Приехав в родные места уже известным писателем, Чехов писал: «Когда я вспоминаю про эти балочки, шахты, Саур-Могилу […], вспоминаю, как я ездил на волах в Криничку и в Крепкую графа Платова, то мне становится грустно и жаль, что в Таганроге нет беллетристов и что этот материал, очень милый и ценный, никому не нужен».

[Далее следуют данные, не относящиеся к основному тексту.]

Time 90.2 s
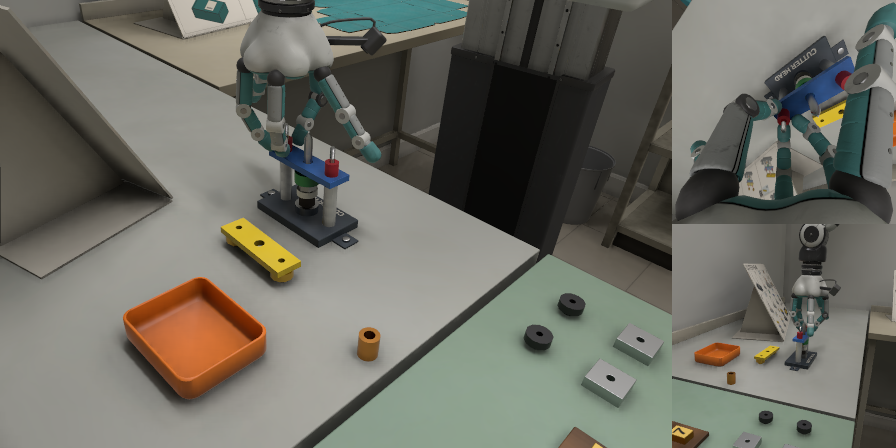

Но все это оказалось нужным ему самому, и не только как «материал» – это вошло в структуру его личности. Природа для Чехова – часть его существования. Всем этим он обязан своему степному детству.
В его рассказах человек «оприрожен», природа – очеловечена. Деревья, цветы, облака, собаки, волки чувствуют и думают, как люди («Агафья», «Каштанка», «Белолобый», «Страх»). Они огорчаются, радуются, волнуются, грустят. Волчиха из «Белолобого» – домашнее, понятное, чадолюбивое существо: «Волчиха была слабого здоровья, мнительная; она вздрагивала от малейшего шума и все думала о том, как бы дома без нее кто не обидел волчат. […] Ее мучил голод, голова разболелась от собачьего лая…».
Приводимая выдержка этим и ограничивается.